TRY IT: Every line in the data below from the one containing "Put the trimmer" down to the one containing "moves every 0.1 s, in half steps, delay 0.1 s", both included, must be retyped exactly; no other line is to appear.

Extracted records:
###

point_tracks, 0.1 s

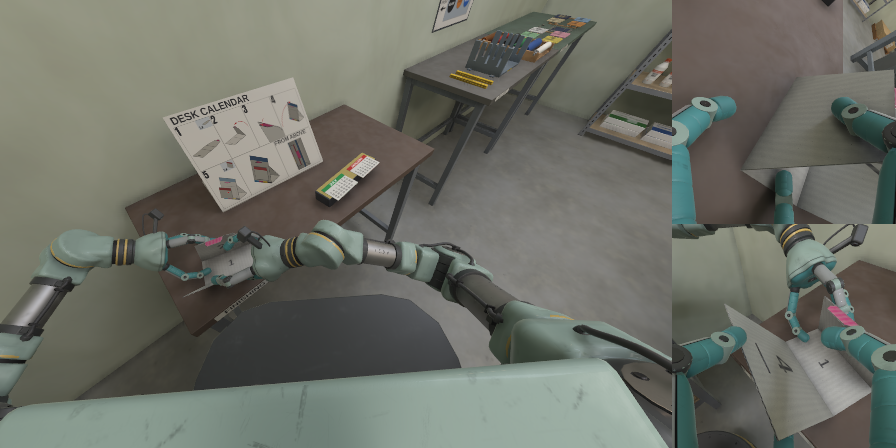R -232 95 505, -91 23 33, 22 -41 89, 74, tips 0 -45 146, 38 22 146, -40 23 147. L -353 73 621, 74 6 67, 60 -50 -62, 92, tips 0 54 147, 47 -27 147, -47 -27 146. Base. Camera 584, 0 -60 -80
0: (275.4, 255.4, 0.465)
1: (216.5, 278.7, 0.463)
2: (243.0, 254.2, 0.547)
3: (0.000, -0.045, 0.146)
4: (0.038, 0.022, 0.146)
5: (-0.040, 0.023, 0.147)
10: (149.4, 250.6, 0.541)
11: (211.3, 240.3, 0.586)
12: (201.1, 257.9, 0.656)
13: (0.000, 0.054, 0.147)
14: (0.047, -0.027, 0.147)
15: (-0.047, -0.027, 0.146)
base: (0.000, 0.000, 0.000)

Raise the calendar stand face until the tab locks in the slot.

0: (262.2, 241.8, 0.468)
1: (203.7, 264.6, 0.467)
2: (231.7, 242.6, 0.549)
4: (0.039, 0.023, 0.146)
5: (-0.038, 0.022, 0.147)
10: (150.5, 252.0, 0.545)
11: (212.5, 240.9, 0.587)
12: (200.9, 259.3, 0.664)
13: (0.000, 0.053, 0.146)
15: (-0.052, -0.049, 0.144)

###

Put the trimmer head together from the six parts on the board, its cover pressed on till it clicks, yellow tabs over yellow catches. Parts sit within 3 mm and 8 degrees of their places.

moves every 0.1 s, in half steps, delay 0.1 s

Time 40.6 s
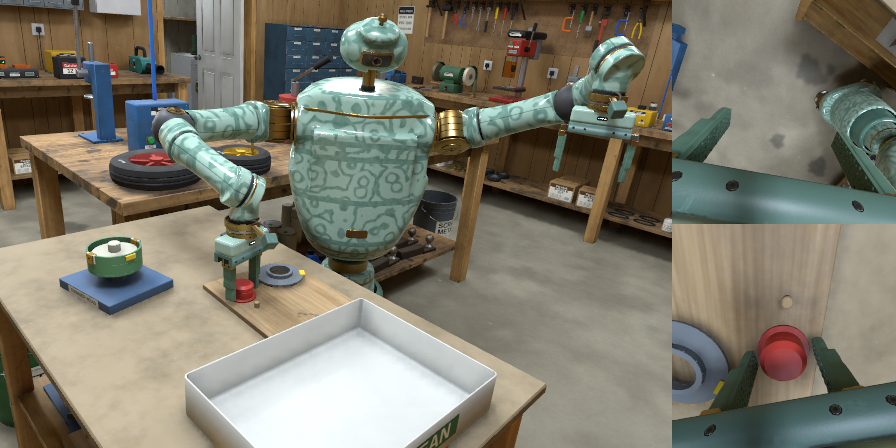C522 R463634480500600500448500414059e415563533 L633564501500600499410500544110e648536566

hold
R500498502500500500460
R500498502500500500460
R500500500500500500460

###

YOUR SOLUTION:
Put the trimmer head together from the six parts on the board, its cover pressed on till it clicks, yellow tabs over yellow catches. Parts sit within 3 mm and 8 degrees of their places.

moves every 0.1 s, in half steps, delay 0.1 s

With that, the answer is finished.